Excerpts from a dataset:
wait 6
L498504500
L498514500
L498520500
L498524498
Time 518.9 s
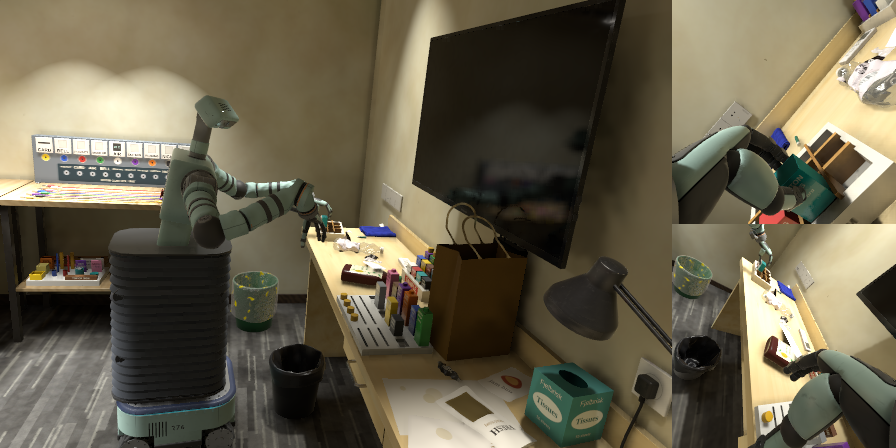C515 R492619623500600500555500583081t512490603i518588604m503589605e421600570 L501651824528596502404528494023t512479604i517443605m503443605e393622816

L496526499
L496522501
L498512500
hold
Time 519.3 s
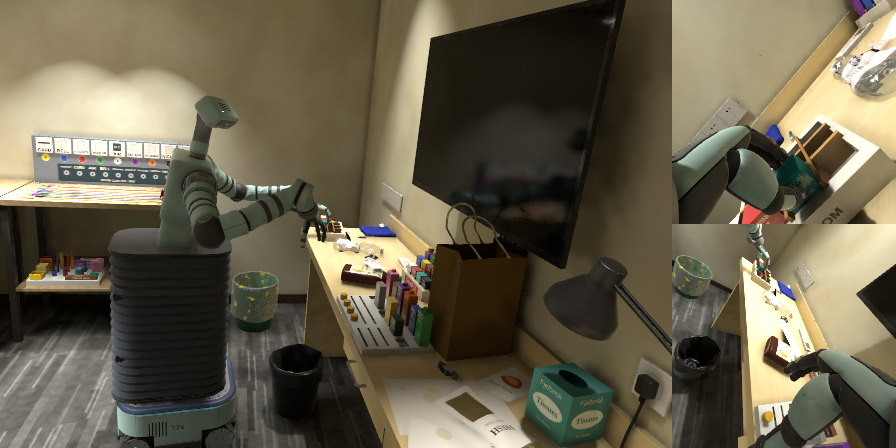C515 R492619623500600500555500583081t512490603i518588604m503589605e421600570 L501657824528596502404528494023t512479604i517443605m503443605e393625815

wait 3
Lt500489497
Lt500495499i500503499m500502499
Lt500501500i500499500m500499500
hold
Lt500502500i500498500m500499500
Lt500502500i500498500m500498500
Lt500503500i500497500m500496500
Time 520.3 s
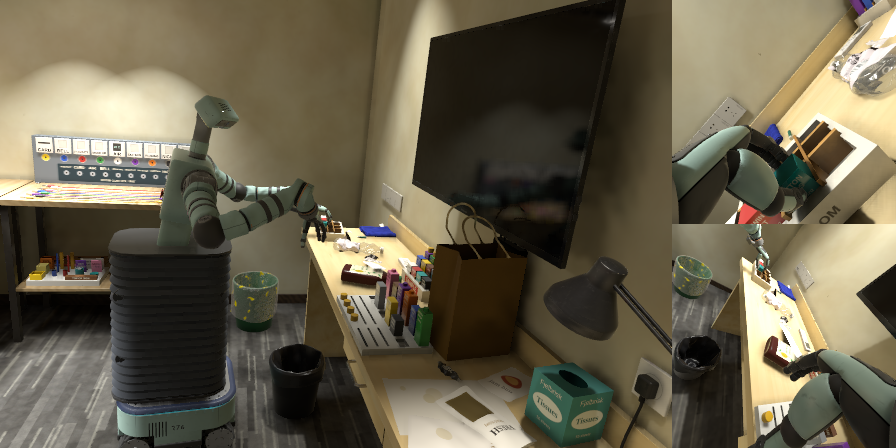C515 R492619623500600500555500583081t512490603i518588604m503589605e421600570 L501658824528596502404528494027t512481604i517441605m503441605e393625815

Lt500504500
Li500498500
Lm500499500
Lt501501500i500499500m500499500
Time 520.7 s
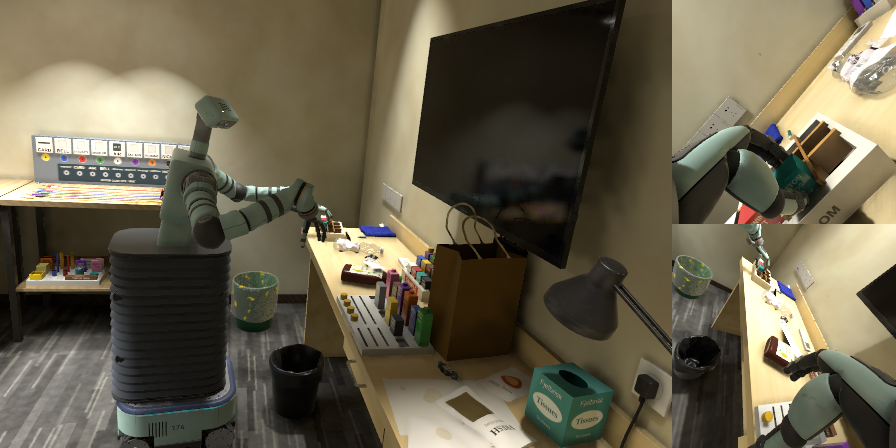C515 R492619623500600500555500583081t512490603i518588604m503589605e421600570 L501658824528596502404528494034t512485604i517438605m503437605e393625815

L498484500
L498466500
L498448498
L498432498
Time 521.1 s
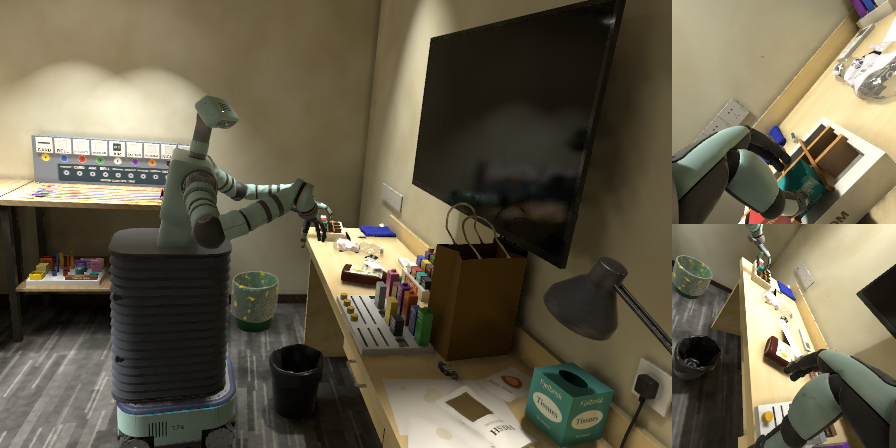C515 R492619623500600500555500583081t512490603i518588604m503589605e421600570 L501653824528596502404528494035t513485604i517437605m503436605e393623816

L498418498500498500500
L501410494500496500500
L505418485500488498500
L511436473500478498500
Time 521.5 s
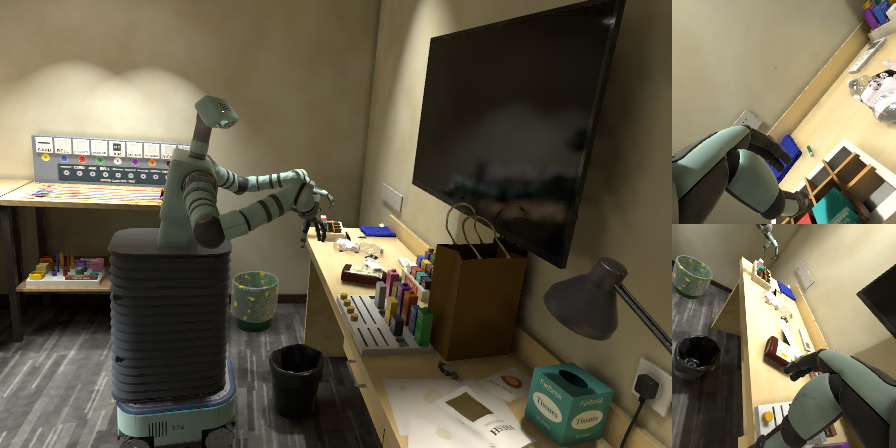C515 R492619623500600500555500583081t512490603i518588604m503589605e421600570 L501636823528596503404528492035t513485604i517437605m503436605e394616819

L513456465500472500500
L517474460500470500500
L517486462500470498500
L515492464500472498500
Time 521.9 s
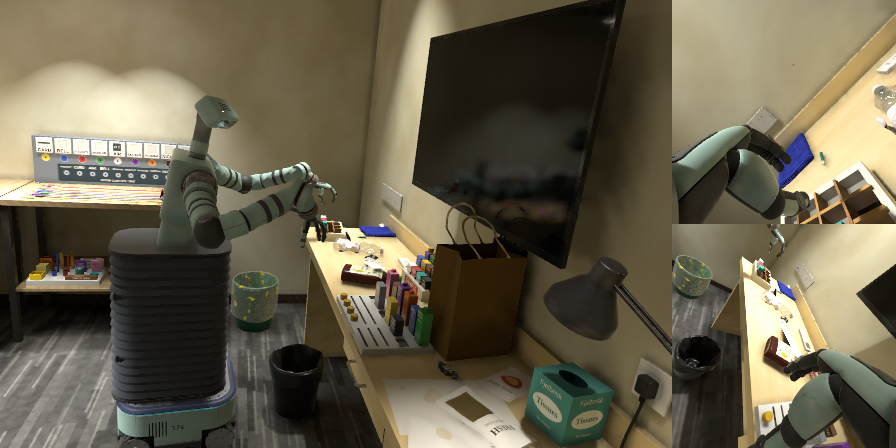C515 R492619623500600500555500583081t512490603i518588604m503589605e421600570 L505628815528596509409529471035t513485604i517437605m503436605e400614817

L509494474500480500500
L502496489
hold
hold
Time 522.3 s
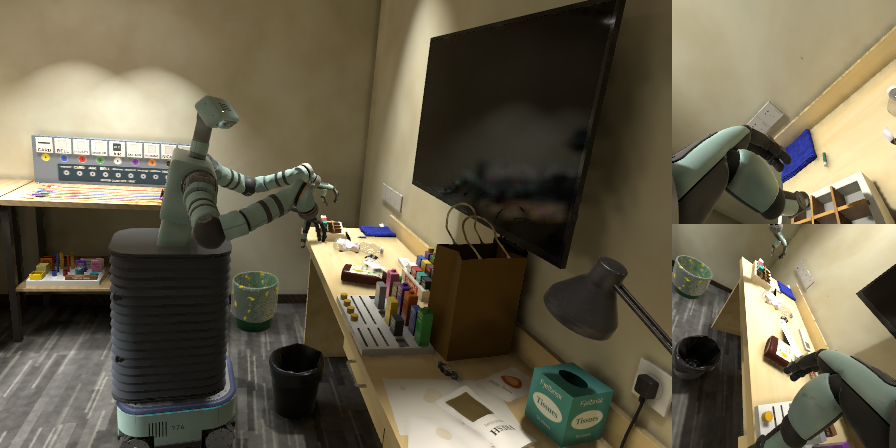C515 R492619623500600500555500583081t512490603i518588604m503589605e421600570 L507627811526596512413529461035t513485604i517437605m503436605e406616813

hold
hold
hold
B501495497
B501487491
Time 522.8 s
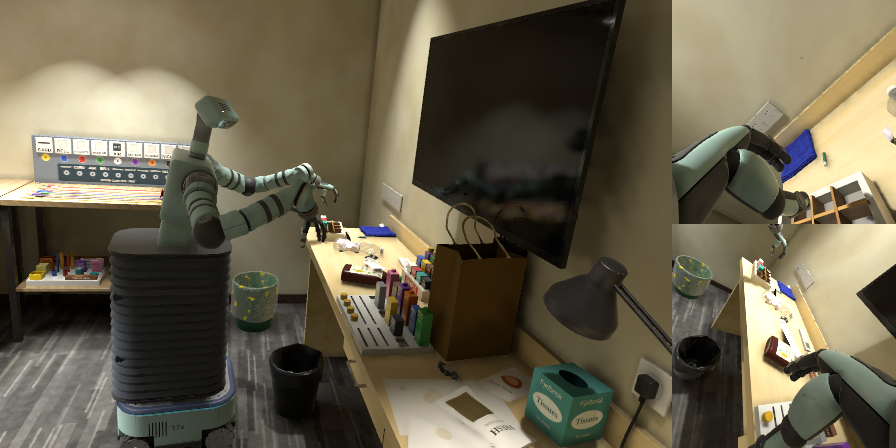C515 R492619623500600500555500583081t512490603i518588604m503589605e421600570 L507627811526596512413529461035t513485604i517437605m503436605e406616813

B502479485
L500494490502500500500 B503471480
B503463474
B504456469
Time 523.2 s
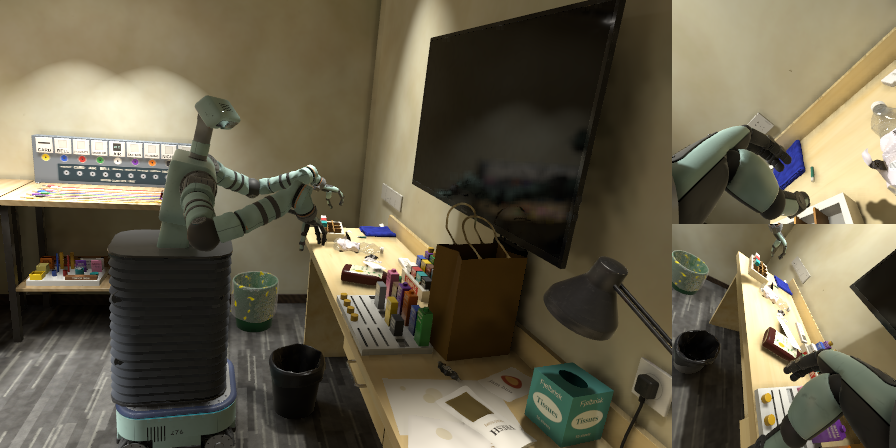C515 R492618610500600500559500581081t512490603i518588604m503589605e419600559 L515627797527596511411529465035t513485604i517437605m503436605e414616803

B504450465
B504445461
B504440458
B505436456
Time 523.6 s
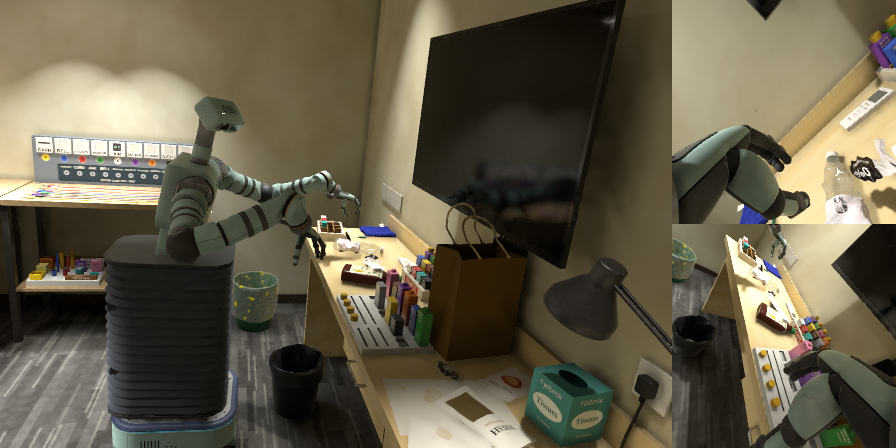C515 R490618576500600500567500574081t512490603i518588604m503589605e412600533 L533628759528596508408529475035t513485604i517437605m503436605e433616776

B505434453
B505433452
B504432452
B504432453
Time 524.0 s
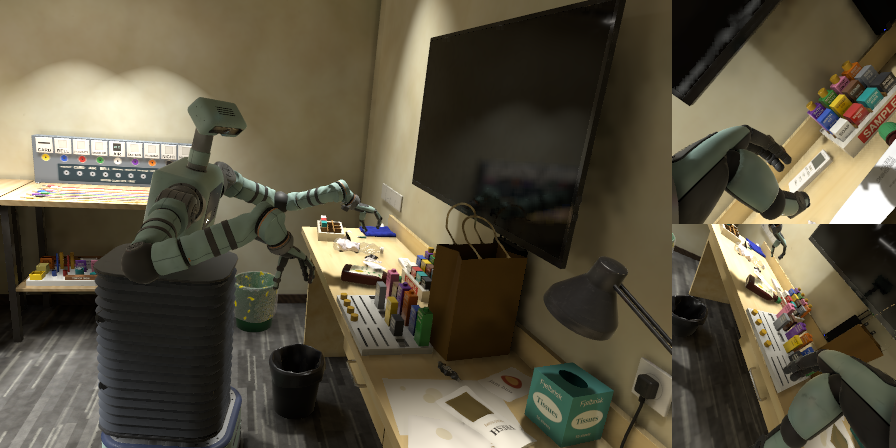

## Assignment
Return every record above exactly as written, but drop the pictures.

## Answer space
wait 6
L498504500
L498514500
L498520500
L498524498
Time 518.9 s
C515 R492619623500600500555500583081t512490603i518588604m503589605e421600570 L501651824528596502404528494023t512479604i517443605m503443605e393622816

L496526499
L496522501
L498512500
hold
Time 519.3 s
C515 R492619623500600500555500583081t512490603i518588604m503589605e421600570 L501657824528596502404528494023t512479604i517443605m503443605e393625815

wait 3
Lt500489497
Lt500495499i500503499m500502499
Lt500501500i500499500m500499500
hold
Lt500502500i500498500m500499500
Lt500502500i500498500m500498500
Lt500503500i500497500m500496500
Time 520.3 s
C515 R492619623500600500555500583081t512490603i518588604m503589605e421600570 L501658824528596502404528494027t512481604i517441605m503441605e393625815

Lt500504500
Li500498500
Lm500499500
Lt501501500i500499500m500499500
Time 520.7 s
C515 R492619623500600500555500583081t512490603i518588604m503589605e421600570 L501658824528596502404528494034t512485604i517438605m503437605e393625815

L498484500
L498466500
L498448498
L498432498
Time 521.1 s
C515 R492619623500600500555500583081t512490603i518588604m503589605e421600570 L501653824528596502404528494035t513485604i517437605m503436605e393623816

L498418498500498500500
L501410494500496500500
L505418485500488498500
L511436473500478498500
Time 521.5 s
C515 R492619623500600500555500583081t512490603i518588604m503589605e421600570 L501636823528596503404528492035t513485604i517437605m503436605e394616819

L513456465500472500500
L517474460500470500500
L517486462500470498500
L515492464500472498500
Time 521.9 s
C515 R492619623500600500555500583081t512490603i518588604m503589605e421600570 L505628815528596509409529471035t513485604i517437605m503436605e400614817

L509494474500480500500
L502496489
hold
hold
Time 522.3 s
C515 R492619623500600500555500583081t512490603i518588604m503589605e421600570 L507627811526596512413529461035t513485604i517437605m503436605e406616813

hold
hold
hold
B501495497
B501487491
Time 522.8 s
C515 R492619623500600500555500583081t512490603i518588604m503589605e421600570 L507627811526596512413529461035t513485604i517437605m503436605e406616813

B502479485
L500494490502500500500 B503471480
B503463474
B504456469
Time 523.2 s
C515 R492618610500600500559500581081t512490603i518588604m503589605e419600559 L515627797527596511411529465035t513485604i517437605m503436605e414616803

B504450465
B504445461
B504440458
B505436456
Time 523.6 s
C515 R490618576500600500567500574081t512490603i518588604m503589605e412600533 L533628759528596508408529475035t513485604i517437605m503436605e433616776

B505434453
B505433452
B504432452
B504432453
Time 524.0 s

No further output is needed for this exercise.